As an optimization, you can limit the number of iterations the algorithm searches for a path before it gives up.

var path = grid.GetPath(new Position(0, 0), new Position(99, 99), MovementPatterns.Full, 300);

Usage in text

Your agent might be able to move fluently through a world with hills and water but that representation is too complex for the A* algorithm. So the first thing you need to do is to is to create an abstract representation of your world that is simple enough for the path finding algorithm to understand. In this library we use a grid to represent the traversable, and intraversable, space in your world.

You can instantiate a grid using the Grid class. If you have a world that is a 100 by a 100 meters large, and you create a grid of 100x100, each cell will represent a patch of land of 1x1 meters.

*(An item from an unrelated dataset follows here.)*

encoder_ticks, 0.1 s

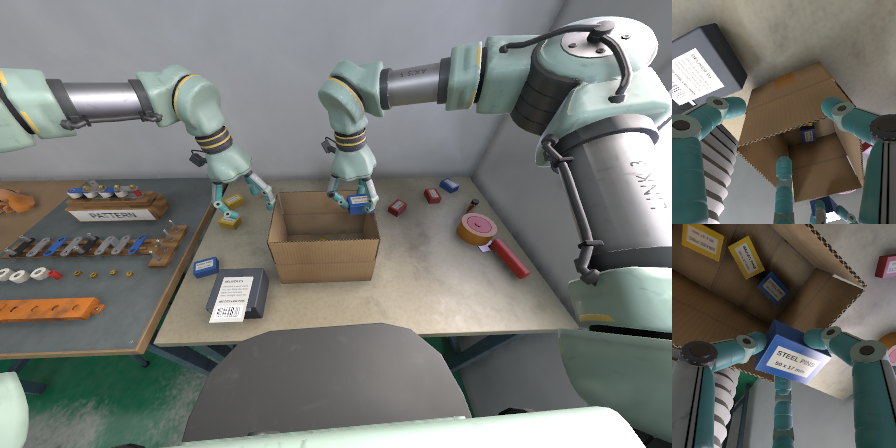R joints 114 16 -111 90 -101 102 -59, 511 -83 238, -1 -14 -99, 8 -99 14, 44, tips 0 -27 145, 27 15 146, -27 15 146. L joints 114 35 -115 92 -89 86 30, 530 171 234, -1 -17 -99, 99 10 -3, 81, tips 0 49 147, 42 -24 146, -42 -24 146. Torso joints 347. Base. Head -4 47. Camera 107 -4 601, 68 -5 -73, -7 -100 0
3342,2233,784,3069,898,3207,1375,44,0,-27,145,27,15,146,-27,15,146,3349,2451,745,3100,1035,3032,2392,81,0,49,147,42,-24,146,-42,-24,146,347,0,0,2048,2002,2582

Experiment with the size of the grid, a larger grid will give you more fine grained control but it will also make the path finding algorithm slower.

Once you have a grid you need to configure which cells represent obstacles. Some obstacles, like a high wall, are intraversable. Use the BlockCell method on your grid to prevent the path finding algorithm from planning paths through that cell. Other obstacles, like dense shrubbery, take more time to traverse. In that case give the cell a higher cost using the SetCellCost method.

Once you've configured your grid its time to start planning paths. Using the GetPath method you can immidately search for a path between two cells for an agent that can move in all directions. You can also plan paths for agents that are more limited in their movent using the overload of GetPath that takes a movementPattern parameter. In that case you can either select one of the predefined ranges of motion from the MovementPatterns class or you can configure yourself what kind of steps an agent can make.

As an optimization, you can limit the number of iterations the algorithm searches for a path before it gives up by using the GetPath overload with the iterationLimit parameter.

You can define your own patterns for your agents. Below I have defined the movement pattern for an agent that can only move diagonally. (This movement pattern is included in the library as MovementPatterns.DiagonalOnly).

var diagonalOnlyMovementPattern = new[] {
    new Offset(-1, -1), new Offset(1, -1), , new Offset(1, 1), , new Offset(-1, 1)
};

Viewer

This repository also contains a viewer which you can use to build worlds and visualize paths. In debug builds you can even replay the decision making process to get a feeling of what is going on.

The viewer

Click a cell in the editor to change it properties. A new path will be generated automatically. The buttons and slider at the bottom of the window let you control the replay features.

Each cell is color coded

  • White: a normal cell
  • Light green: the start cell
  • Dark green: the current cell, or end cell
  • Black a blocked (intraversable) cell
  • Gray: a cell that has been processed, is closed
  • Orange: a cell that still needs to be processed, is open
  • Purple: the cell that is currently being processed
  • Blue: a cell on, what currently is believed to be, the shortest path

Implementation details

While making this library I was mostly concerned with performance (how long does it take to find a path) and ease of use. I use a custom MinHeap data structure to keep track of the best candidates for the shortest path. I've experimented with other data structures, like the standard SortedSet but they were consistently slower. Inside the A* algorithm itself I use flat arrays to store the path and cost information. I use the Manhattan distance heuristic because its cheap to compute and is an admissible heuristic for all predefined movement patterns.

While micro-optimizing the code I've used the handy BenchMark.Net library to see if my changes had any effect. The benchmark suite is included in the source code here. So if you would like to try to make this implemention faster you can use the same benchmark and performance metrics I did.